Jeffrey H. Perry


Jeff Perry
Jeff Perry, a partner in the Washington DC office, focuses on antitrust investigations and litigation, with an emphasis on mergers and acquisitions. He joined the Firm in 2014 after serving for 13 years at the Federal Trade Commission, most recently as Assistant Director of the Federal Trade Commission’s Bureau of Competition.

During his 13 years at the FTC, Mr. Perry served as a lead investigator, manager or first-chair litigator on hundreds of FTC cases across virtually every industry overseen by the agency.  As Assistant Director, Mr. Perry was the head of the FTC’s Mergers IV Division, which oversees investigation and litigation in a variety of industries, including supermarkets, retail stores, hospitals and other healthcare providers, food and beverage products, casinos, and a wide range of consumer products.  He had leading roles in numerous high-profile investigations and litigations, including Office Depot/OfficeMax, ProMedica/St. Luke’s, OSF/Rockford Memorial, Kroger/Harris Teeter, Phoebe Putney/Palmyra, Pinnacle/Ameristar, Reading Hospital/Surgical Institute of Reading, and Whole Foods/Wild Oats.

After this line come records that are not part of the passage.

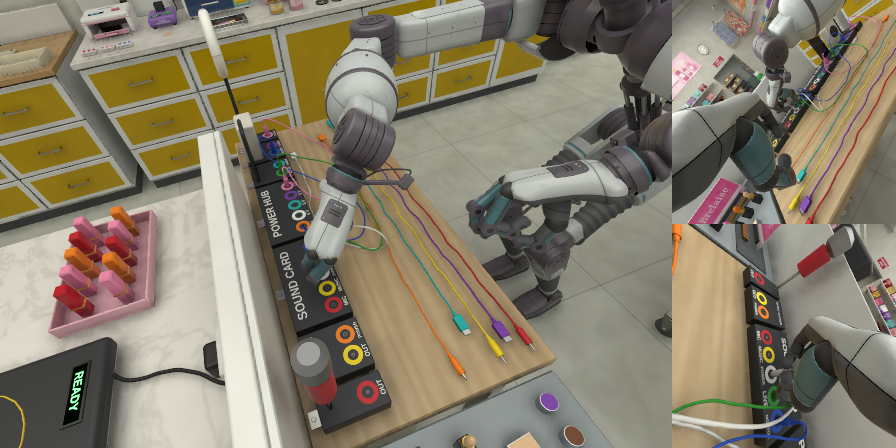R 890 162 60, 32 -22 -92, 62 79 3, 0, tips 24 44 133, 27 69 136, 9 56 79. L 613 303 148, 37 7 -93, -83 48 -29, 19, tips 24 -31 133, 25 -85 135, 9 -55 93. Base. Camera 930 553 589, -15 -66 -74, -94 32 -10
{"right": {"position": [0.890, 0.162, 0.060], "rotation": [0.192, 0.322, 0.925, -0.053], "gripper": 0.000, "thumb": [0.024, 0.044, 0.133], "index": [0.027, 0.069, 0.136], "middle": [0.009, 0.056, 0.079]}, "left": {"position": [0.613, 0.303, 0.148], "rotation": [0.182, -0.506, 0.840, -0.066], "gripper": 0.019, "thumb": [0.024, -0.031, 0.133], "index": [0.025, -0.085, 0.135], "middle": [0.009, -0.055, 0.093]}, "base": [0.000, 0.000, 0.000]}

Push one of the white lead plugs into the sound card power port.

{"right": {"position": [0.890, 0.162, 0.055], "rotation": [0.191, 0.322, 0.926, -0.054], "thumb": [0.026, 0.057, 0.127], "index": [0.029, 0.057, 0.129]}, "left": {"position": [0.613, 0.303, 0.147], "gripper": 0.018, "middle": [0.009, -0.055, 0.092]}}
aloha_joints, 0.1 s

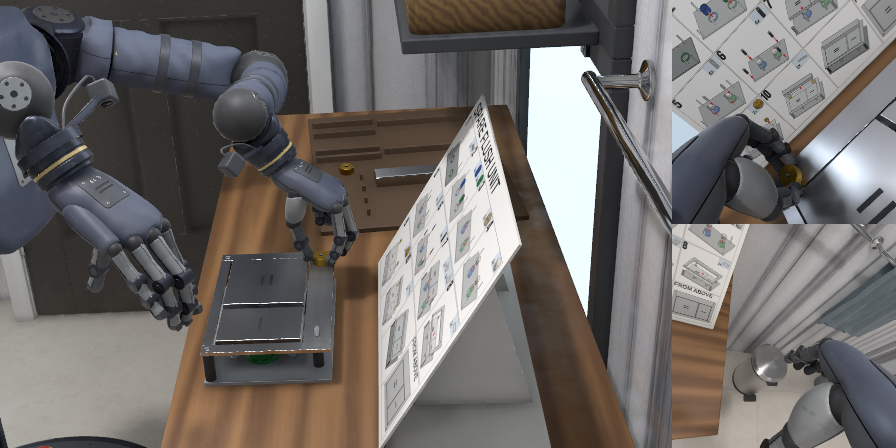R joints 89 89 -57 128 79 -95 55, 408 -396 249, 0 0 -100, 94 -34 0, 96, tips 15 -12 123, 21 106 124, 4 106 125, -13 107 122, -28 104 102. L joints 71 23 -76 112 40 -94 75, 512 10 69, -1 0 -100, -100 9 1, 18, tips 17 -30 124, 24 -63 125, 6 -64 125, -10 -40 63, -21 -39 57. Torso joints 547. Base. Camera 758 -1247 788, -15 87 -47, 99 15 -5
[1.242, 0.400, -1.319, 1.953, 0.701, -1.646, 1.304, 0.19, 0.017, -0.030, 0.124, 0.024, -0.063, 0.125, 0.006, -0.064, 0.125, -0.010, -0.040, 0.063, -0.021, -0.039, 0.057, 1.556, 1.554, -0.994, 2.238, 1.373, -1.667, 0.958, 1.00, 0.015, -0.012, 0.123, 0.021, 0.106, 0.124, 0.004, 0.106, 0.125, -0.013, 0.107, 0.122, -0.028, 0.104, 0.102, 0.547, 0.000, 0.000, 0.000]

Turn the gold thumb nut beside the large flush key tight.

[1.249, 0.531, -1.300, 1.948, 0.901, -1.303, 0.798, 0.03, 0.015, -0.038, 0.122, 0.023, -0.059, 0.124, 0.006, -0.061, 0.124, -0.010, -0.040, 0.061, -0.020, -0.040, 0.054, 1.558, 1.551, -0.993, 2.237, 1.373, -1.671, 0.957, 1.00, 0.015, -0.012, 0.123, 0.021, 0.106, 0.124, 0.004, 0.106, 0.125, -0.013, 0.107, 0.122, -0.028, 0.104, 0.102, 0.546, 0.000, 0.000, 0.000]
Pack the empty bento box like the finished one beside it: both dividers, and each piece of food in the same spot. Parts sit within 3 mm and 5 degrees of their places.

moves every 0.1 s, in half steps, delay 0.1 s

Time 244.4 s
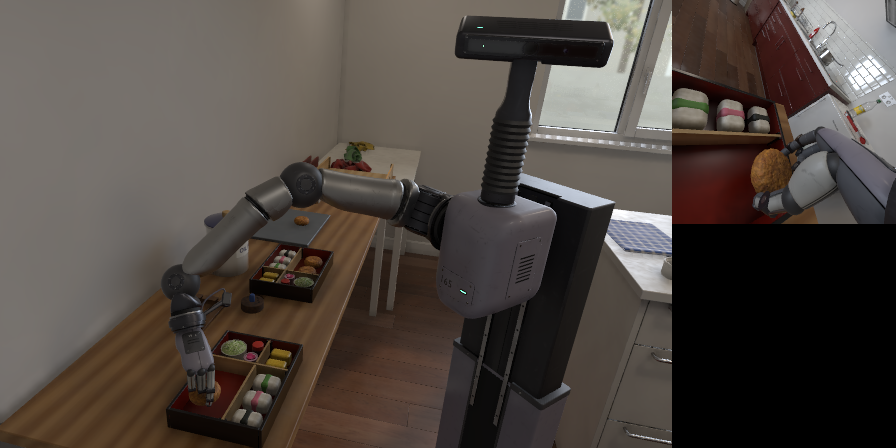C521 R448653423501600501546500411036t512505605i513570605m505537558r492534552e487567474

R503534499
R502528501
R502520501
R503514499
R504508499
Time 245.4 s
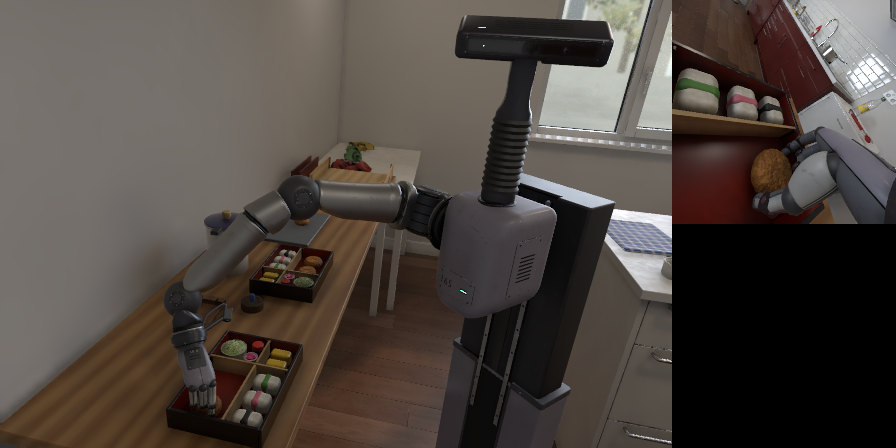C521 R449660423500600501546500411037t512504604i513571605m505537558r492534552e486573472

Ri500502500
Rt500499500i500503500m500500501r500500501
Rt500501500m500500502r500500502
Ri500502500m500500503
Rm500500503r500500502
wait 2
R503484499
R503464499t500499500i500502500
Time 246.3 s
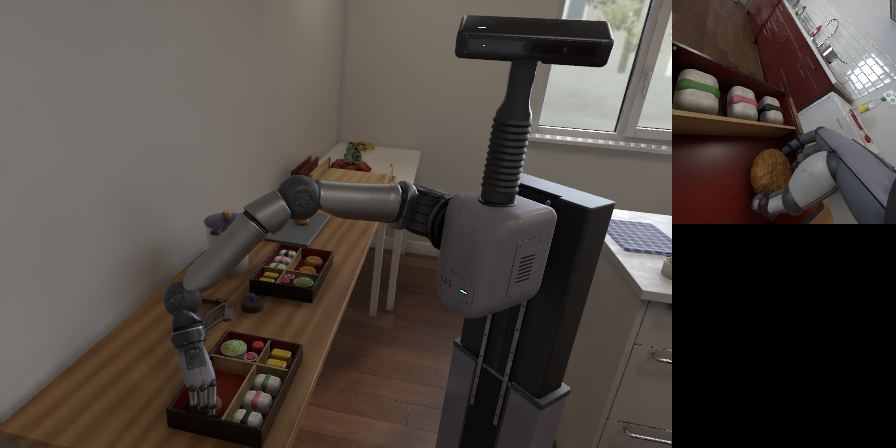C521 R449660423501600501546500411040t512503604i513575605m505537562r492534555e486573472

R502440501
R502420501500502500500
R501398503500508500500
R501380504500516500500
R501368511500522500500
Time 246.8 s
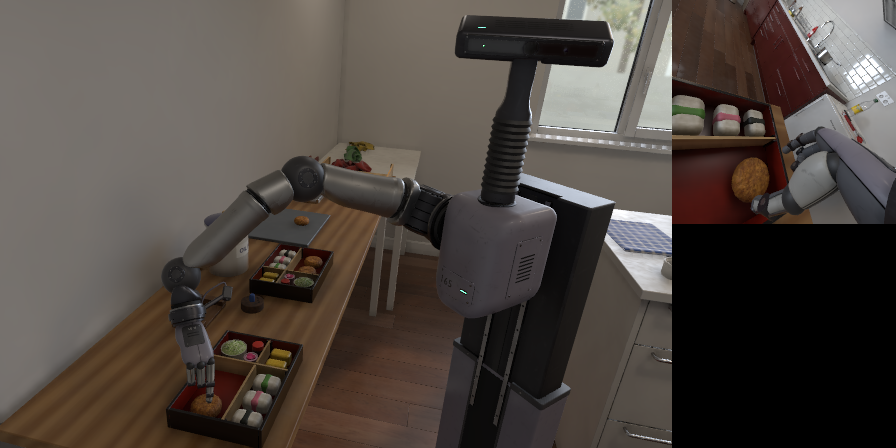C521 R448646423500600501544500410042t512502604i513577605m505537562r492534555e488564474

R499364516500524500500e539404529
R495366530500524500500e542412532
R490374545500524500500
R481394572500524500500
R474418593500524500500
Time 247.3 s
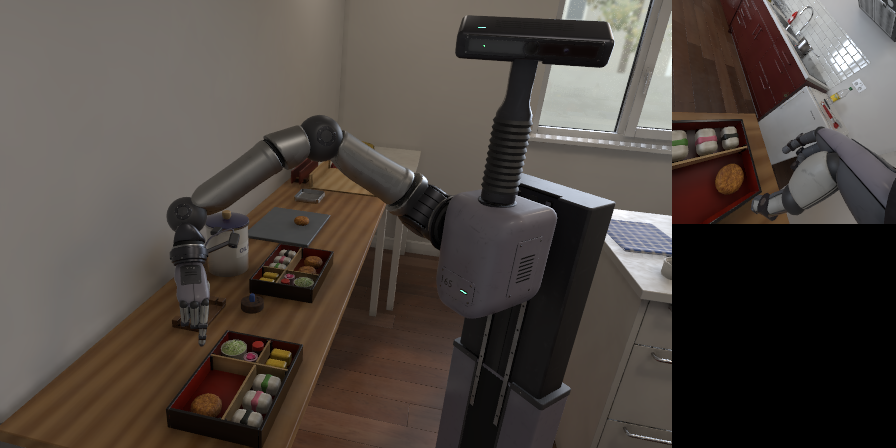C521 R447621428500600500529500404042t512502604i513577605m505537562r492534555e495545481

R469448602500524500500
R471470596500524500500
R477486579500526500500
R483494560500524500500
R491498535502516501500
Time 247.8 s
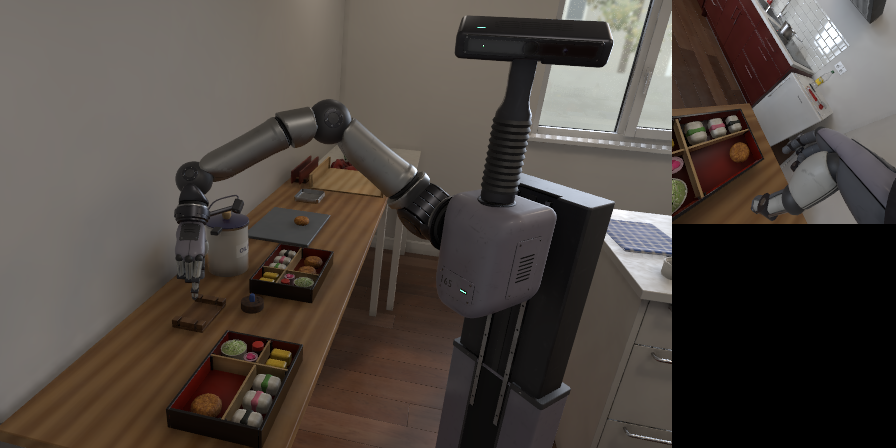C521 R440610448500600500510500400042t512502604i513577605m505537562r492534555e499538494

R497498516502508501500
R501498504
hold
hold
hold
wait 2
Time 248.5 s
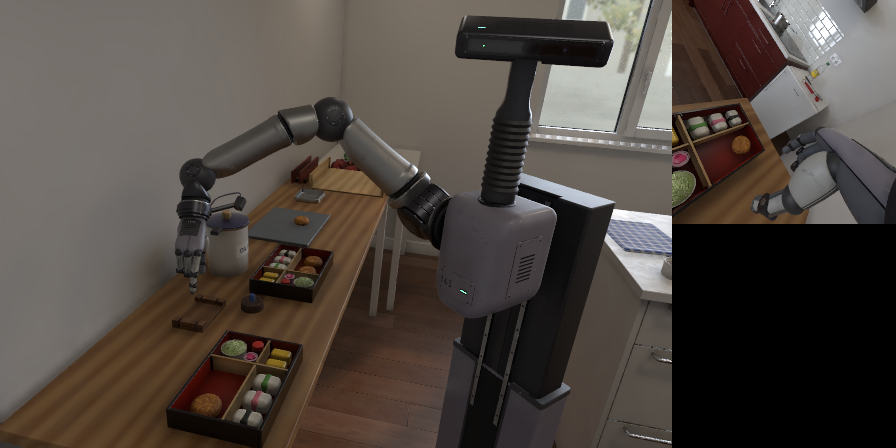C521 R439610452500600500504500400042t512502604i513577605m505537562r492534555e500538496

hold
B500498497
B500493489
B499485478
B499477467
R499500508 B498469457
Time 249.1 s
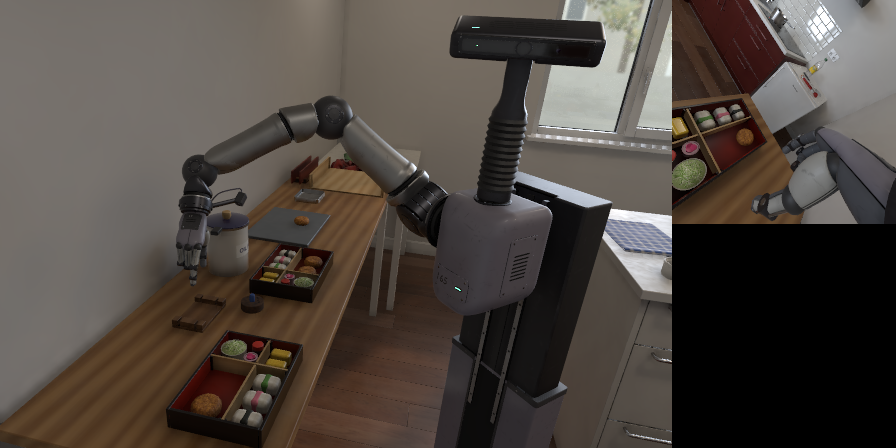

Prior to becoming Assistant Director, Mr. Perry served in a number of important positions, including Special Assistant United States Attorney in the District of Columbia, where he first-chaired more than 20 criminal trials, and Counsel to the Director of the Bureau of Competition, where he oversaw merger and non-merger cases across a range of industries. Before being promoted to Assistant Director, he served as Deputy Assistant Director of the Bureau of Competition.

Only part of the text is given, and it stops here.